Vous aurez subodoré au ton légèrement goguenard que nous n’avons pas affaire ici au film du siècle. En effet, on ne peut que regretter le nombre de poncifs s’empilant les uns aux autres et venant surcharger une intrigue au déroulé classique :

  • Patriotisme, don du sacrifice et drapeaux s’agitant au vent, il est vraiment pénible de constater que certaines habitudes ont la vie dure, concernant notamment le fait de gratifier les stazunis de sauveur de l’humanité (et ceci même quand Mark Foster, le réalisateur, est citoyen suisse).
  • Statut de la famille poussé à son paroxysme, on comprend dès le départ que Gerry a des valeurs et n’agit que pour la sauvegarde des siens, c’est original.

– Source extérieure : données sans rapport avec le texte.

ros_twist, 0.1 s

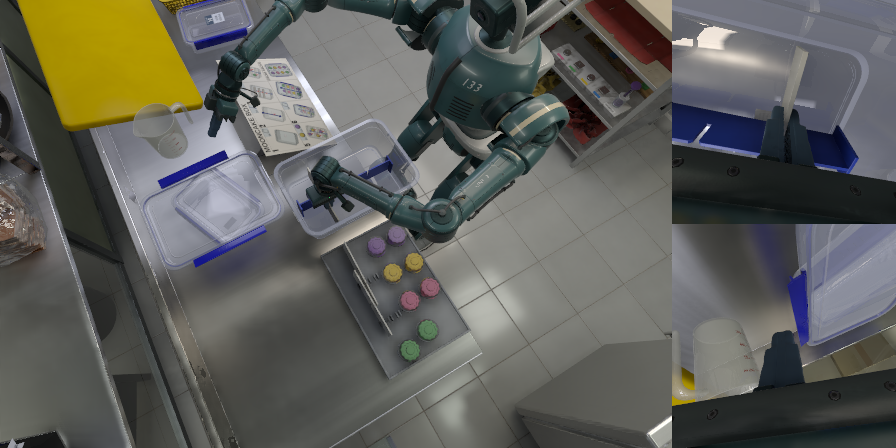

  • Passé du héros le poussant bien malgré lui vers une destinée car comme je vous le disais plus haut, son activité de baroudeur – enquêteur lui a permis d’apprendre à survivre tel le ninja et à analyser toute situation à vitesse supersonique. D’ailleurs, la costumière s’est dit qu’il serait intéressant que nous puissions identifier cette caractéristique au premier coup d’oeil : d’où les cheveux mi – longs, la barbe négligée, le foulard ethnique, la veste multipoche … C’est un homme de terrain qu’on vous dit !!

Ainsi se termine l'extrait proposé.